To estimate the latter, let's first estimate the probability that all $N$ colours are represented in $M$ uniformly independently drawn coupons. According to Byron's answer to this question, this is
$$
\sum_{k=0}^N (-1)^k {N\choose k}\left(1-{k\over N}\right)^M=\sum_{k=0}^N (-1)^k {N\choose k}\left(1-{k\over N}\right)^{\alpha N\log N}\;.
$$
We can approximate this by
$$
\sum_{k=0}^N (-1)^k {N\choose k}\mathrm e^{-k\alpha\log N}=\sum_{k=0}^N (-1)^k {N\choose k}\left(N^{-\alpha}\right)^k=\left(1-N^{-\alpha}\right)^N\sim\exp\left(-N^{1-\alpha}\right)
$$
for $N\to\infty$ if the terms of the series become negligible before the approximation breaks down. To check this, consider the logarithm of the absolute value of the (approximated) terms,
$$
\log\left(\binom Nk\mathrm e^{-k\alpha\log N}\right)\approx N\log N-k\log k-(N-k)\log(N-k)-k\alpha\log N\;,
$$
and set the derivative with respect to $k$ to zero:
$$
-\log k+\log(N-k)-\alpha\log N=0
$$
to find the maximum at $k=N/(1+N^\alpha)$. Thus for $N\to\infty$ the maximum shifts towards vanishing fractions of $N$, and the approximation is asymptotically valid.
Now a first estimate of the expected number of coupons drawn after the onset of expiration would be $\exp\left(N^{1-\alpha}\right)$, the result if at every draw the $M$ unexpired coupons were independent of the ones at previous draws. This already exhibits the desired feature of interpolating between exponential behaviour for $\alpha\to0$ and $N\log N$ behaviour for $\alpha\to1$. (Remember that $M=\alpha N\log N$ gets added to this to obtain the total expected number of coupons.)
To improve the estimate, we need to condition on the previous batches not containing all colours.
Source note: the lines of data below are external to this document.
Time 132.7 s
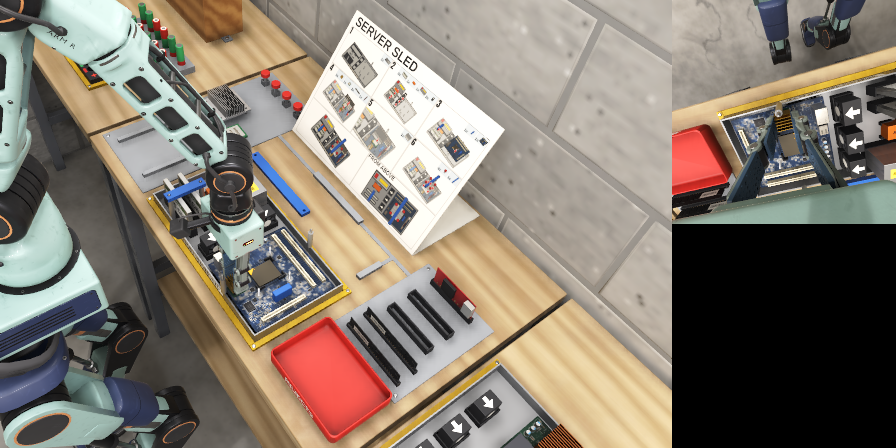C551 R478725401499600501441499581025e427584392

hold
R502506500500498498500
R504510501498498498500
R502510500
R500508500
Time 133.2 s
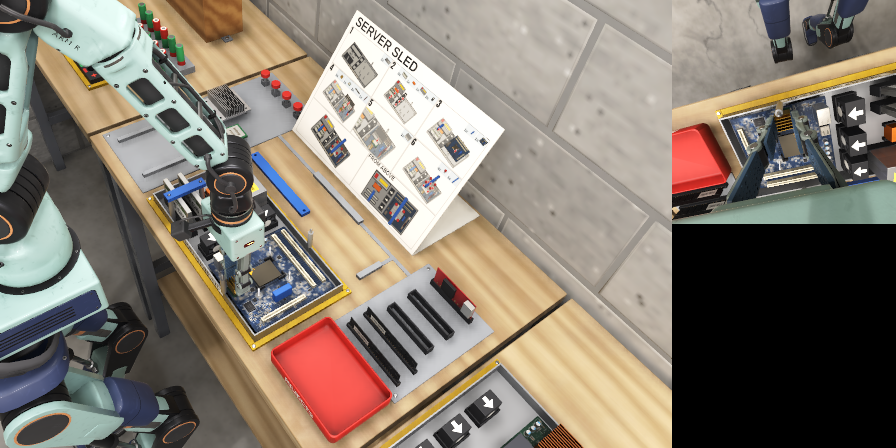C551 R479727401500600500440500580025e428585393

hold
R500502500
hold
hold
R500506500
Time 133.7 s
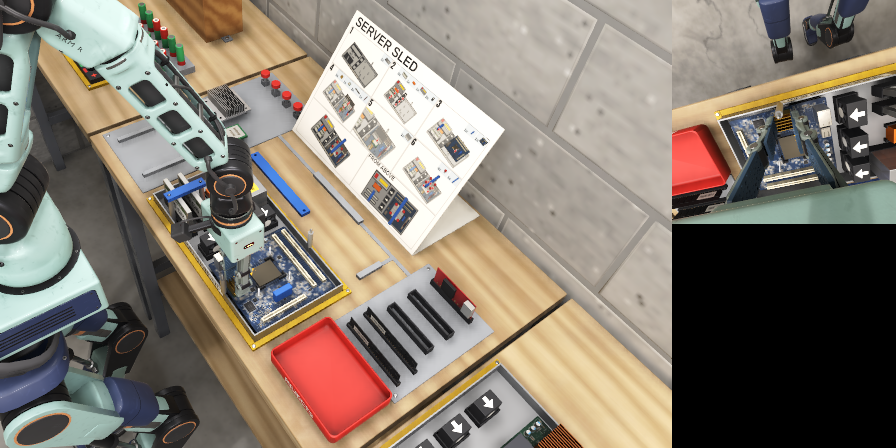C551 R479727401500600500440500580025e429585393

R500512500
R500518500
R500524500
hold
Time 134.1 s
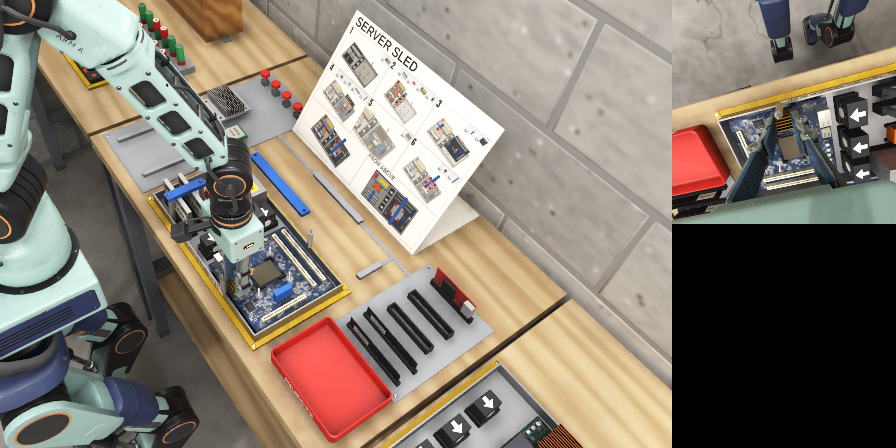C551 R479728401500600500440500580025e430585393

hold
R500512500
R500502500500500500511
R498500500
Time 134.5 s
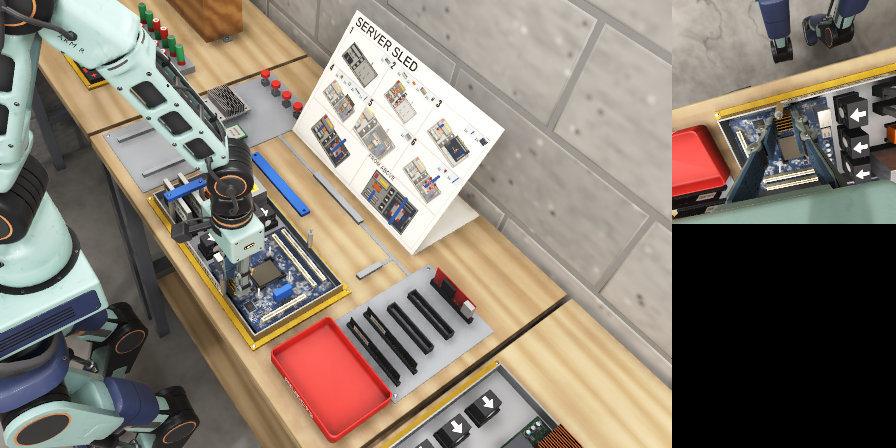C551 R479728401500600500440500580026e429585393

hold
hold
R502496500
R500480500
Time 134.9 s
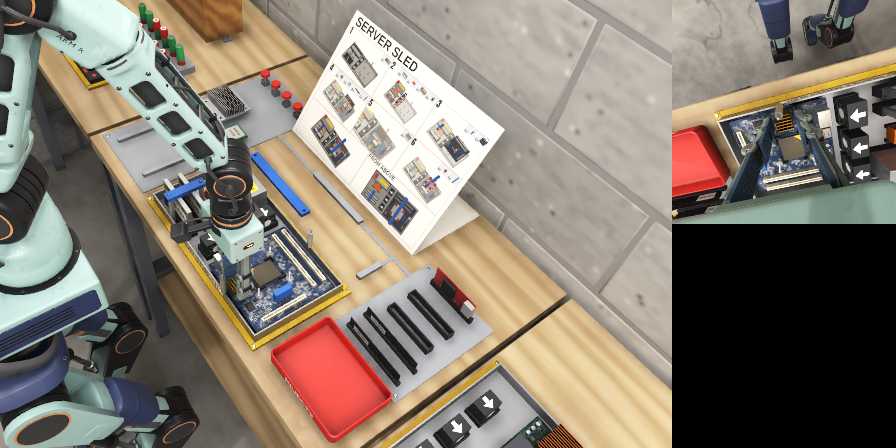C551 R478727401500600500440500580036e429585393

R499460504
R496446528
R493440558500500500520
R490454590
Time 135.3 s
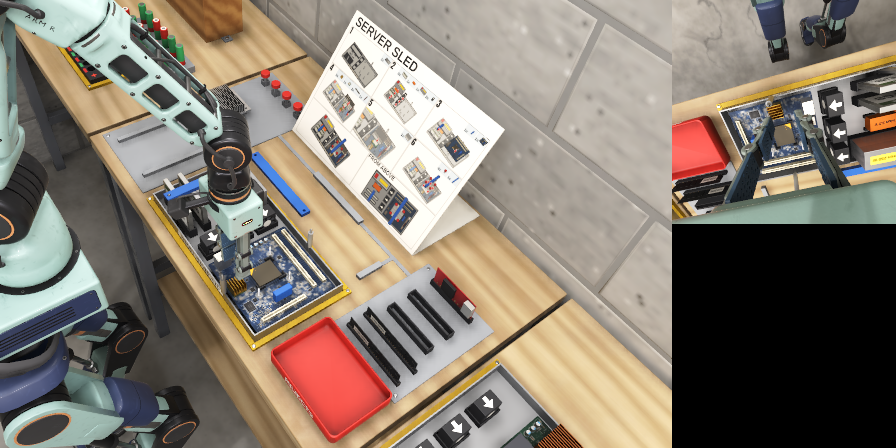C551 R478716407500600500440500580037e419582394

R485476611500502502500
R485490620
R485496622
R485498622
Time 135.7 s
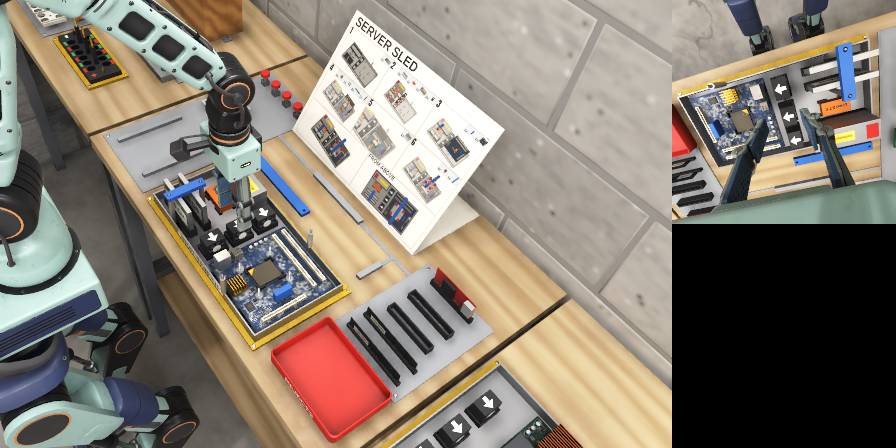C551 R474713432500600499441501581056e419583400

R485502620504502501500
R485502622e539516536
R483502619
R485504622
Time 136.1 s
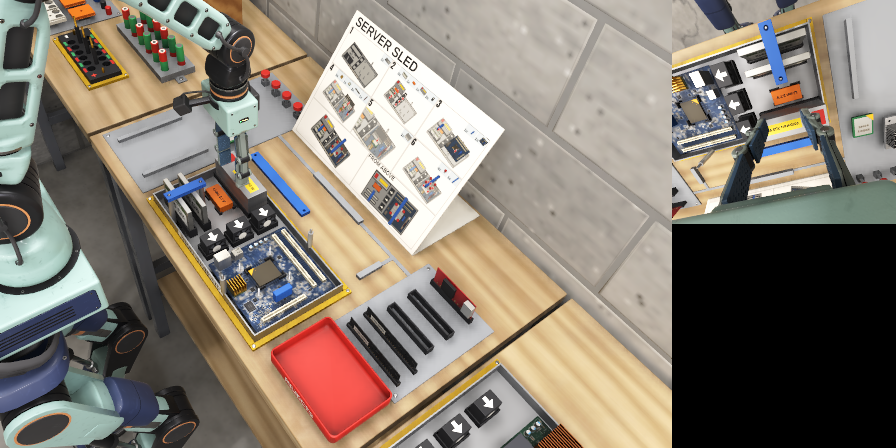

Since asymptotically a batch almost surely doesn't contain all colours, the denominator in the definition of the conditional probability tends to $1$, and the probability for the current batch to contain all colours conditioned on the previous batches not containing all colours is asymptotically equal to the probability that the current batch contains all colours and the previous batches didn't.
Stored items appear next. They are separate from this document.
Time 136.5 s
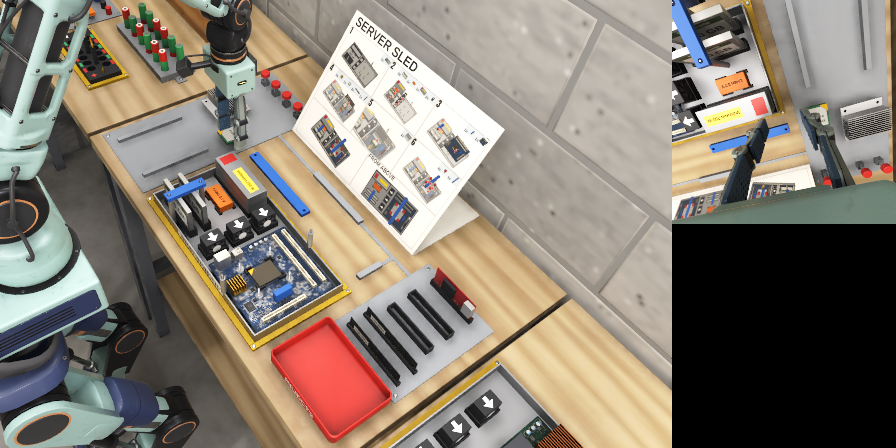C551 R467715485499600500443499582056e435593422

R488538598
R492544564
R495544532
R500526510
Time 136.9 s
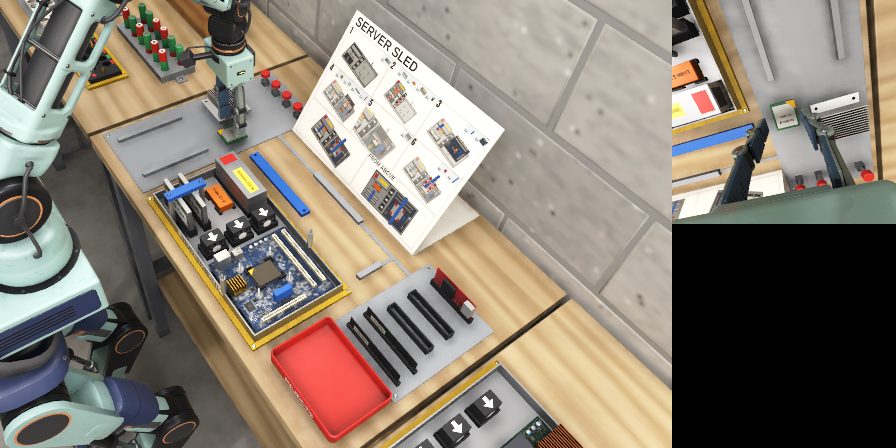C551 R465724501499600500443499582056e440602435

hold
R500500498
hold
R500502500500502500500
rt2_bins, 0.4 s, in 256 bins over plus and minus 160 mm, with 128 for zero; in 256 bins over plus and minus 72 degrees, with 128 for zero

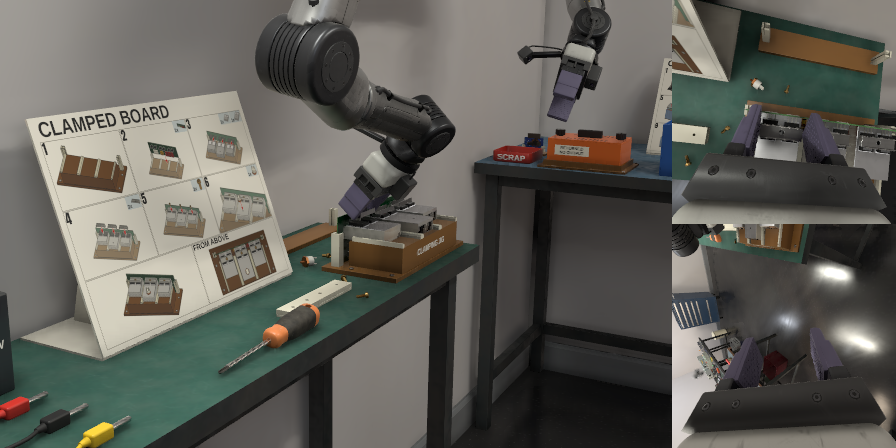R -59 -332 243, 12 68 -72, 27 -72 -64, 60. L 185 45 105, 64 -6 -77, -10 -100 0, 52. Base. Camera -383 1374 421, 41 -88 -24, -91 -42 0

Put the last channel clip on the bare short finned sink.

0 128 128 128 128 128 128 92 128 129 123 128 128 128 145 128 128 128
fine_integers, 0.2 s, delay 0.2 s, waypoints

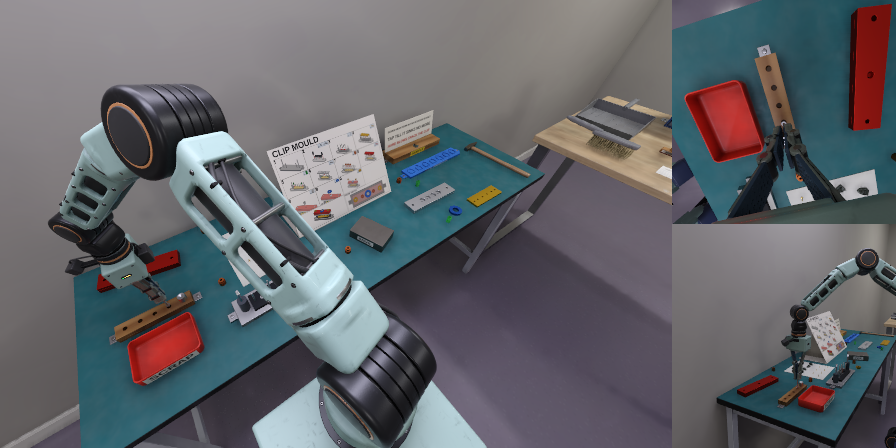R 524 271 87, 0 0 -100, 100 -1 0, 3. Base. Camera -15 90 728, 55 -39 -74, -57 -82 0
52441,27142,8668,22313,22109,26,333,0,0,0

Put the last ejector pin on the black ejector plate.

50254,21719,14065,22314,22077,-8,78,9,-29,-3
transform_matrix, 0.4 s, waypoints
The most important part of the condition, which is independent of the colours of recently expired coupons, is simply that the $M-1$ unexpired coupons we already had last time don't contain all $N$ colours. The probability that $M$ coupons contain all $N$ colours but the first $M-1$ of them don't is
$$
\begin{align}
&\sum_{k=0}^N (-1)^k {N\choose k}\left(1-{k\over N}\right)^M-\sum_{k=0}^N (-1)^k {N\choose k}\left(1-{k\over N}\right)^{M-1}
\\
\sim&\sum_{k=0}^N (-1)^k {N\choose k}\left(1-{k\over N}\right)^M-\sum_{k=0}^N (-1)^k {N\choose k}\left(1-{k\over N}\right)^M\left(1+{k\over N}\right)
\\
=&\sum_{k=0}^N (-1)^k {N\choose k}\left(1-{k\over N}\right)^M\left(-\frac kN\right)
\\
\sim&\sum_{k=0}^N (-1)^k {N\choose k}\left(N^{-\alpha}\right)^k\left(-\frac kN\right)
\\
=&N^{-\alpha}\left(1-N^{-\alpha}\right)^{N-1}
\\
\sim&N^{-\alpha}\exp\left(-N^{1-\alpha}\right)\;.
\end{align}
$$
Thus we obtain an improved estimate for the expected number of draws after the onset of expiration, $N^{\alpha}\exp\left(N^{1-\alpha}\right)$. In fact this will turn out to be asymptotically correct, but we need to check the effect of the conditions implied by the colours of the recently expired coupons.
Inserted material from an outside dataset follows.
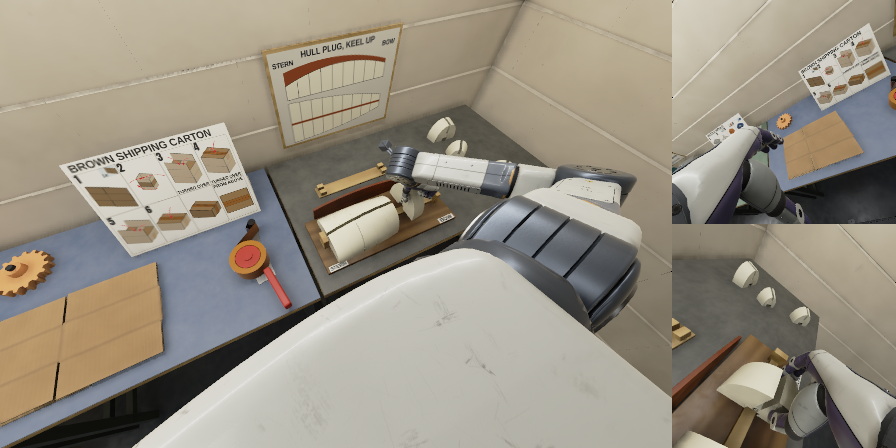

To do so, imagine the drawing process reversed in time, with recently drawn coupons being removed and recently expired coupons being added. We can interpret the above calculation to show that, conditional on all $M$ coupons containing all $N$ colours, removing one coupon has a probability of $1-N^{-\alpha}$ of removing a unique colour, whereas with probability $N^{-\alpha}$ all colours remain represented. This result remains valid if we remove further coupons; the changes in $M$ and $N$ by $O(1)$ only change the result by a factor $1+O(N^{-1})$. Thus, asymptotically, conditional on all $M$ coupons containing all $N$ colours, each removed recently drawn coupon independently has a probability of $1-N^{-\alpha}$ of reducing the number of colours represented by one.
On the other hand, the recently expired coupons are not affected by the condition that our current set of coupons contains all colours, so the probability of regaining a particular missing colour by adding a recently expired coupon back in is just $1-N^{-1}$.
With this model, we can obtain a systematic expansion of the steady-state probability of completing the colours on a given draw, by considering increasing numbers of missing colours. I'll show the calculation for one additional missing colour, which is straightforward and demonstrates that the corrections don't affect the asymptotic behaviour.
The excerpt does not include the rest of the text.